- Seizo Fukumoto has reportedly died 50,000 times in a career that has spanned half a century. His work catches the eye of Satsuki, who requests that he mentor her into becoming as good a fighter as he.
- The film centers an aged movie extra who specializes to be killed in samurai movies without ever being lit by the limelight. Using Charlie Chaplin's film Limelight as an underlying theme, the admirable story of Seiichi Kamiyama dealing with a new generation and fading craftsmanship is told with melancholy and soul.—Anonymous
- Kamiyama Seiichi (Fukumoto Seizo) is employed at a Kyoto studio as a "kirare-yaku" or "drop-dead" actor: a swordsman extra in samurai films who is always killed off in the fight.
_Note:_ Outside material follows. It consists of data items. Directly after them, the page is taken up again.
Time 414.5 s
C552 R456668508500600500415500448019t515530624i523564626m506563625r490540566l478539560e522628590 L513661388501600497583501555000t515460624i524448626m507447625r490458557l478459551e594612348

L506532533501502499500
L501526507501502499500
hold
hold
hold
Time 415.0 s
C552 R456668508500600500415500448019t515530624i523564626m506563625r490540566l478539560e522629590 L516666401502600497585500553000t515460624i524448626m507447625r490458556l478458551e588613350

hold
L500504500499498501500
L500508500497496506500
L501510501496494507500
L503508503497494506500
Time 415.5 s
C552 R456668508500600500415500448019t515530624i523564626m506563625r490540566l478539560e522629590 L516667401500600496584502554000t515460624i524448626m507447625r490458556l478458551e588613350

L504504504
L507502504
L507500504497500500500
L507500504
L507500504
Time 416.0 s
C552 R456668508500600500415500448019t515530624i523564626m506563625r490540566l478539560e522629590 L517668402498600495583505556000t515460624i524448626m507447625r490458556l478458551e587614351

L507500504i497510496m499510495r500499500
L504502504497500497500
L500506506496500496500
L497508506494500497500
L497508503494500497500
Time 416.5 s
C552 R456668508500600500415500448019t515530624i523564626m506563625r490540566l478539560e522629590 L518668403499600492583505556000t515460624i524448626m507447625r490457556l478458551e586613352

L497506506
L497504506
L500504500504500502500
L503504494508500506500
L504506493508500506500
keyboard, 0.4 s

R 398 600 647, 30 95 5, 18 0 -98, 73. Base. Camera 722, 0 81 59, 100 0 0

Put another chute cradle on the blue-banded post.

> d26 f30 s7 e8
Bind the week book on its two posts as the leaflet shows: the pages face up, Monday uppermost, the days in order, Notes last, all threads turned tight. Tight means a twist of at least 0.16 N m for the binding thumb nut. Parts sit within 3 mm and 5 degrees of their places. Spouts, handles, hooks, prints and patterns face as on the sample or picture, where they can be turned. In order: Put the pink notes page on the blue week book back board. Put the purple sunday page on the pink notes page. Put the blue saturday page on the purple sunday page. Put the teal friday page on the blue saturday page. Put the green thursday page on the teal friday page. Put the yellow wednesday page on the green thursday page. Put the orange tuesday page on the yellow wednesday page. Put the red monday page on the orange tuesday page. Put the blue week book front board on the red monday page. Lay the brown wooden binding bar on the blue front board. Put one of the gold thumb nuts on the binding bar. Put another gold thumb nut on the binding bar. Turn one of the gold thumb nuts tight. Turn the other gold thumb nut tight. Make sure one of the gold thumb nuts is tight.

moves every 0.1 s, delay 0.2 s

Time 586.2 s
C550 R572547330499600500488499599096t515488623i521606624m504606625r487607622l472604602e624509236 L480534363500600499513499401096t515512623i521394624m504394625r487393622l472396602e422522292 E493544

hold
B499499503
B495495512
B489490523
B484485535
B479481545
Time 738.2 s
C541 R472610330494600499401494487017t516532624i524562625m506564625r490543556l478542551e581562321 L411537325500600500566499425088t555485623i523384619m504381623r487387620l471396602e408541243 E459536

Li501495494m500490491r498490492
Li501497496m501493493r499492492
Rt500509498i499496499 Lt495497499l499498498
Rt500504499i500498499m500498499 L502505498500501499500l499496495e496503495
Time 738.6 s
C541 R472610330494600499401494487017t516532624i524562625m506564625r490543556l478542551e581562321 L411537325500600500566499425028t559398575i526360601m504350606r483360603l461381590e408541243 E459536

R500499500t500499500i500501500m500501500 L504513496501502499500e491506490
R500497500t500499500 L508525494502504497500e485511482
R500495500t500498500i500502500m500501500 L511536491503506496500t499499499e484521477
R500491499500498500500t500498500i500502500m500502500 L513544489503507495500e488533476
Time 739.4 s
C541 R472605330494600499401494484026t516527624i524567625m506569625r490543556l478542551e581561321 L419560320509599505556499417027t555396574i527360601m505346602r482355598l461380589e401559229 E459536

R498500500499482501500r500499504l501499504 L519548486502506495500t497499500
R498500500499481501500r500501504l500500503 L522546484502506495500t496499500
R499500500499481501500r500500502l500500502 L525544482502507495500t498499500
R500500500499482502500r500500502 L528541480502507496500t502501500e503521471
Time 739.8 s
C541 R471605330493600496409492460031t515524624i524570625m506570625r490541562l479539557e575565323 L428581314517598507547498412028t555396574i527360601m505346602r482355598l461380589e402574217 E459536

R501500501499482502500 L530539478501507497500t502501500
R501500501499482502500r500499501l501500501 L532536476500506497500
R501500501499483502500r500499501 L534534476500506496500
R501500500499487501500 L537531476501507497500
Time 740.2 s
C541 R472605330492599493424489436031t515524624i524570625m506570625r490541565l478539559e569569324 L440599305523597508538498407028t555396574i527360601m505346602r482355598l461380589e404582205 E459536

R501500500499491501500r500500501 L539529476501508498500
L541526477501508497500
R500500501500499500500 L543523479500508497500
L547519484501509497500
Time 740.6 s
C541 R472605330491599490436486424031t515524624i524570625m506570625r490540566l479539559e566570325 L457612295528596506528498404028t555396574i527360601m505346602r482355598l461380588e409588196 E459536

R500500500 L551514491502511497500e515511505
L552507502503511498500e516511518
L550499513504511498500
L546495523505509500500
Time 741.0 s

For 40 years he has been appearing in this capacity on a continuing TV samurai drama starring the hereditary kabuki actor Onoe Seijuro (Matsukata Hiroki) and, before him, his father (Kobayashi Nenji). At the start of the film, the cast is suddenly informed the show has been cancelled, to make way for a new period drama with younger actors and staff. This new drama uses CG trickery, inauthentic costumes and anachronistic props. Kamiyama and his small cohort of veteran drop-deads scrounge to find new roles at the studio, but disrespect from younger staff relegates them to performing in sword demonstrations for visiting tourists. (There is still a period studio in Kyoto at which these on-set "ninja shows" are done: the Uzumasa of the title.) Kamiyama still practices his swordplay every night on the deserted sets. He is noticed by a young female extra, Iga Satsuki (Yamamoto Chihiro), who convinces him, with difficulty, to take her on as a swordplay pupil. She soon lucks out and is catapulted to stardom as a swordswoman; while Kamiyama, starting to feel his age, is eventually pressured into retirement. When it is decided to co-star Iga with Onoe in a new film for theatrical release based on the 40-year samurai drama, she insists Kamiyama be given a featured drop-dead role, and then must convince a sad and hesitant Kamiyama to appear. The studio is happy to see him back, but in his big fight scene, for the first time in his life, he fumbles his sword. The director (veteran Nakajima Sadao, as himself)) wants to cut Kamiyama from the scene, but the young producer pressures him to take the scene again. In a closely-filmed, spectacular finale fight scene, Kamiyama executes his swan-song with beauty and grace, falling in a shower of cherry blossoms.